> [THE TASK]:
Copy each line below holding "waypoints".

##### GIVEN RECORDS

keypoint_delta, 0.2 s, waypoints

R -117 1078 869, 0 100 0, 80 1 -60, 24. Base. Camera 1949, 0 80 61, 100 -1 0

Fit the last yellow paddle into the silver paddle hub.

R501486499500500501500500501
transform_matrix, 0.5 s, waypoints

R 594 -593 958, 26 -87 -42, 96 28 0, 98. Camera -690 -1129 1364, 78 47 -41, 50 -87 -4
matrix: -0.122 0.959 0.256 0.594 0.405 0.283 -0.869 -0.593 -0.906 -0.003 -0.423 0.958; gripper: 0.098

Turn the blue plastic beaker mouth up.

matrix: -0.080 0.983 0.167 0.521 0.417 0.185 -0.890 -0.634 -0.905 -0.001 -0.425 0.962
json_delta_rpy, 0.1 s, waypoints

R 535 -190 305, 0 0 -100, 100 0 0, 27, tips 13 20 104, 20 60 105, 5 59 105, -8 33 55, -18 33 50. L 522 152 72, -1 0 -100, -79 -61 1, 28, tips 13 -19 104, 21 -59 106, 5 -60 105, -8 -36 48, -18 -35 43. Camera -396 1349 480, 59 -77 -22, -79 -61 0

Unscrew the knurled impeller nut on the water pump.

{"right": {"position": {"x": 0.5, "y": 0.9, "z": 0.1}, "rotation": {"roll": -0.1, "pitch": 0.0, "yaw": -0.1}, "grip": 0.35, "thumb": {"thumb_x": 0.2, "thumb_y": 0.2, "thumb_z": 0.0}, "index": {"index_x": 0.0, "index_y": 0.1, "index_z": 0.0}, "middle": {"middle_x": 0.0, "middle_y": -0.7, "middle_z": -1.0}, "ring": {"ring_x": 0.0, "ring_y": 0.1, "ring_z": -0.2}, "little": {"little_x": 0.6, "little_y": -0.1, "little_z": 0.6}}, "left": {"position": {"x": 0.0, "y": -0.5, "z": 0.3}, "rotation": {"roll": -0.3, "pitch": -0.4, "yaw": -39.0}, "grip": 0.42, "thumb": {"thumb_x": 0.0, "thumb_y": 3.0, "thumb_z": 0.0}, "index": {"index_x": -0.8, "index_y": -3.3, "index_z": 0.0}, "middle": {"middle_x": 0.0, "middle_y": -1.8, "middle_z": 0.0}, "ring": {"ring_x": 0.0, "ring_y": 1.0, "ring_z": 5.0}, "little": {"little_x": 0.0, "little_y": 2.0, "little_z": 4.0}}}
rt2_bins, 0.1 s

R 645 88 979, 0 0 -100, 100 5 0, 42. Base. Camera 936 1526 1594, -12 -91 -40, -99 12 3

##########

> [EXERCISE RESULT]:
keypoint_delta, 0.2 s, waypoints
transform_matrix, 0.5 s, waypoints
json_delta_rpy, 0.1 s, waypoints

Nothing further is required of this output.